Yıllarca farklı sosyo-kültürel çalışmalar yürüten merkezlerde görevler yürüttüğünü söyleyen Mateyeer, “30 yıl boyunca sosyal yardımlaşma ve çalışma kurumlarında görevler aldım. Mültecilerle çalıştım. Bu kurumların yöneticiliğini yaptım. Gençlik ile dayanışma ve sosyal merkezlerinin sorumluluğunu yürüttüm. Bölge düzeyinde Fransa temsilciliğini yaptım son yıllarımda. Bu süreç içerisinde öğrendiğim birçok şey oldu” diye belirtiyor.

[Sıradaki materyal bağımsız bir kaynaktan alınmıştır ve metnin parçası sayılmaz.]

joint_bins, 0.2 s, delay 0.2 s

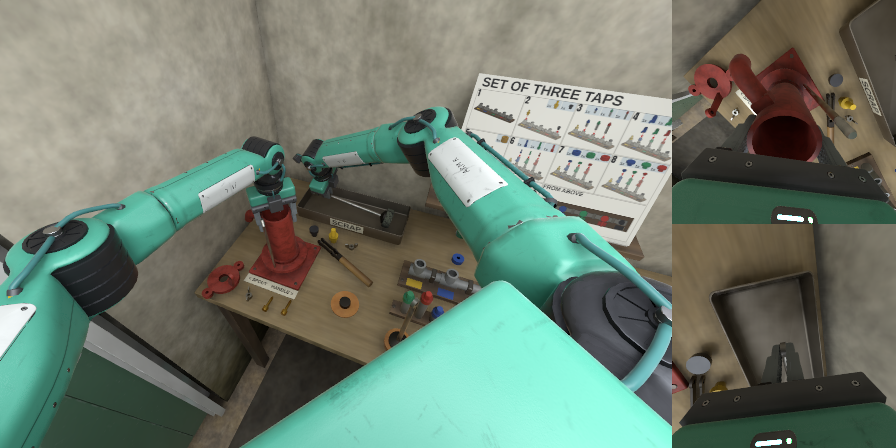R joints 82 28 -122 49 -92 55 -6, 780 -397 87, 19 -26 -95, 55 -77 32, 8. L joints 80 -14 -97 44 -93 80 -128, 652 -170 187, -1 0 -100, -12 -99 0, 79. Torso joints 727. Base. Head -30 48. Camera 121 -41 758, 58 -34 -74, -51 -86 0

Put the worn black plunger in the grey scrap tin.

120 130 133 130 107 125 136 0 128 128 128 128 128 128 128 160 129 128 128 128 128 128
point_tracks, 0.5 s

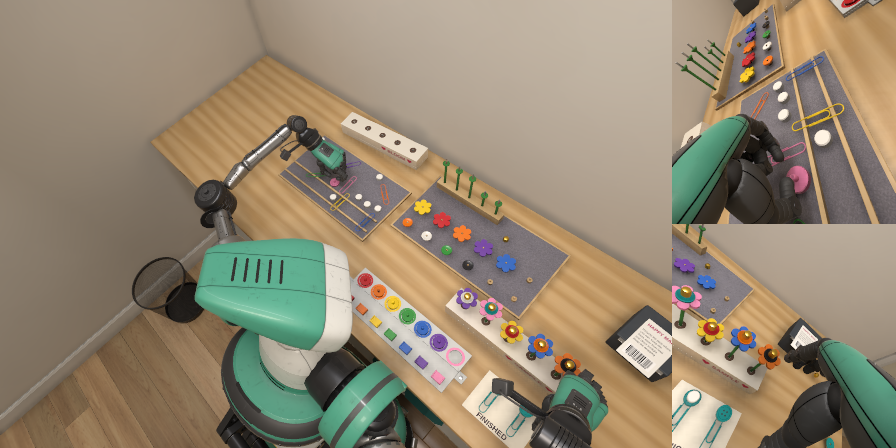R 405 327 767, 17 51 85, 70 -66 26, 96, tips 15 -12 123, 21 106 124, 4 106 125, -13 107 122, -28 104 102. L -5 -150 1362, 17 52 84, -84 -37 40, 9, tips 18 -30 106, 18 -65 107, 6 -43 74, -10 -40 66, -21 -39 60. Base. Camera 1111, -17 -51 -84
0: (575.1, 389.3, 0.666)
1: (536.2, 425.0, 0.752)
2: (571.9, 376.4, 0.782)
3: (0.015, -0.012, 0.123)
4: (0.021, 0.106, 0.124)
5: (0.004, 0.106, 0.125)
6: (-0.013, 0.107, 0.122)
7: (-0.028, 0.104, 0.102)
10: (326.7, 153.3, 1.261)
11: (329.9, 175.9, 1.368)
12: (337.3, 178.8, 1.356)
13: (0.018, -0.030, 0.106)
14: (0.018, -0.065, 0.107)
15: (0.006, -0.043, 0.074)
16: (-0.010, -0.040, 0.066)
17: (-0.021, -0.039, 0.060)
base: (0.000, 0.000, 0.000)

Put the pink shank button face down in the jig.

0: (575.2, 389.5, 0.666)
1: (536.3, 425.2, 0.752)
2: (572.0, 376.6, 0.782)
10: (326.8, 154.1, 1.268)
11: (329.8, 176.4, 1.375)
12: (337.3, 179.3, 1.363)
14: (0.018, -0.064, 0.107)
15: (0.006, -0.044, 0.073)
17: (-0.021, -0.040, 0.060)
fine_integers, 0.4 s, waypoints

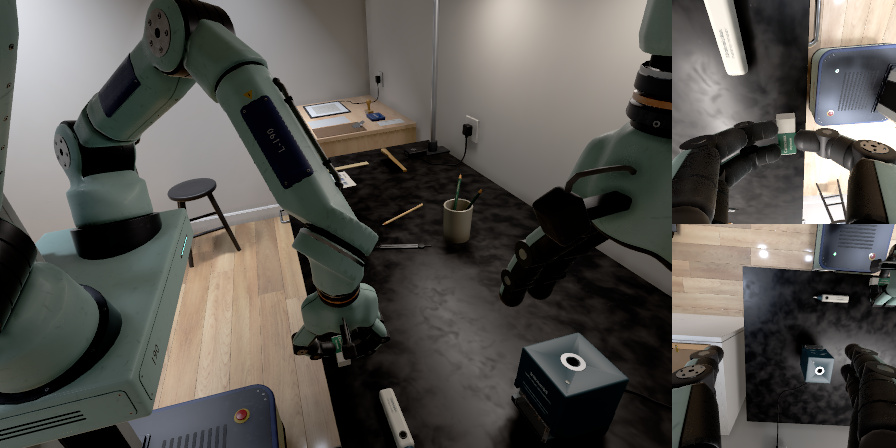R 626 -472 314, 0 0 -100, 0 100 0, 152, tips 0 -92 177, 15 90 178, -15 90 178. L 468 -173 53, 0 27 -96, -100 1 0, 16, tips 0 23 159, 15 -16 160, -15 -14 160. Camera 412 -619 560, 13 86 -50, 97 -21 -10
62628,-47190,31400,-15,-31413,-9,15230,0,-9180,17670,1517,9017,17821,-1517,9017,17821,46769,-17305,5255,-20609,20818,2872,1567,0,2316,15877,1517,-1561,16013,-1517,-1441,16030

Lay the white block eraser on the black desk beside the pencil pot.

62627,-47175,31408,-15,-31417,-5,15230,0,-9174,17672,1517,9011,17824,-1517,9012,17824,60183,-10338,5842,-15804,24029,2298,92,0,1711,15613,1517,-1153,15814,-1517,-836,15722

"Çocukluğum işgal altında geçti"
Yaşamında, çalışma hayatında tanıklık ettiği, öğrendiği en önemli şeyin insanlığın renkleriyle, farklılıklarıyla; sevgi temelinde birlikte yaşayabileceği olduğunun altını çizen Mateyeer, “Tabi ki bu süreç içerisinde önemli olan toplumun değişiklik ve renkliliğini kabul etmekti. Toplumun zenginliğini ve renkliliğini yaşatmaktı. Ve bunu saygı temelinde bir yaşam biçimine dönüştürmekti" diyor ve ekliyor:
“Yaşamım sakinlik içinde geçmedi. Olumsuz ve olumlu zamanlar yaşadım. Hatta olumsuz bir askeri süreç içerisinde de yer aldım. Askeri oluşumlar bir çözüm değil. Uzlaşmayı, barışı, anlaşmayı sağlamak çoğu zaman zor olabilir. Ama bunların uzun süre yaşam bulması en doğrusudur. Bunu yaşamımda öğrendim. Çocukluğum Alman işgali altında geçti. Korkunun ne olduğunu çok iyi biliyorum. Çocuktum, hiçbir şey anlayamadığımı hatırlıyorum. Bombalar başımıza yağıyordu. Kötü insanların gerçekten kötü olduğunu bilmek gerekiyor. Yaşanan bütün bu olumsuzlukların karşısında gerçekten büyük bir dayanışmanın da açığa çıktığını bilmek gerekiyor. Ve Cezayir Savaşı’nı da yaşadım, savaşın korkunçluğunu biliyorum. Üç odalı bir evde yaşıyorduk. Günden güne eksilen yemek ve içeceği bulmakla uğraşıyorduk. Bu süreç içerisinde hayatta kaldık.”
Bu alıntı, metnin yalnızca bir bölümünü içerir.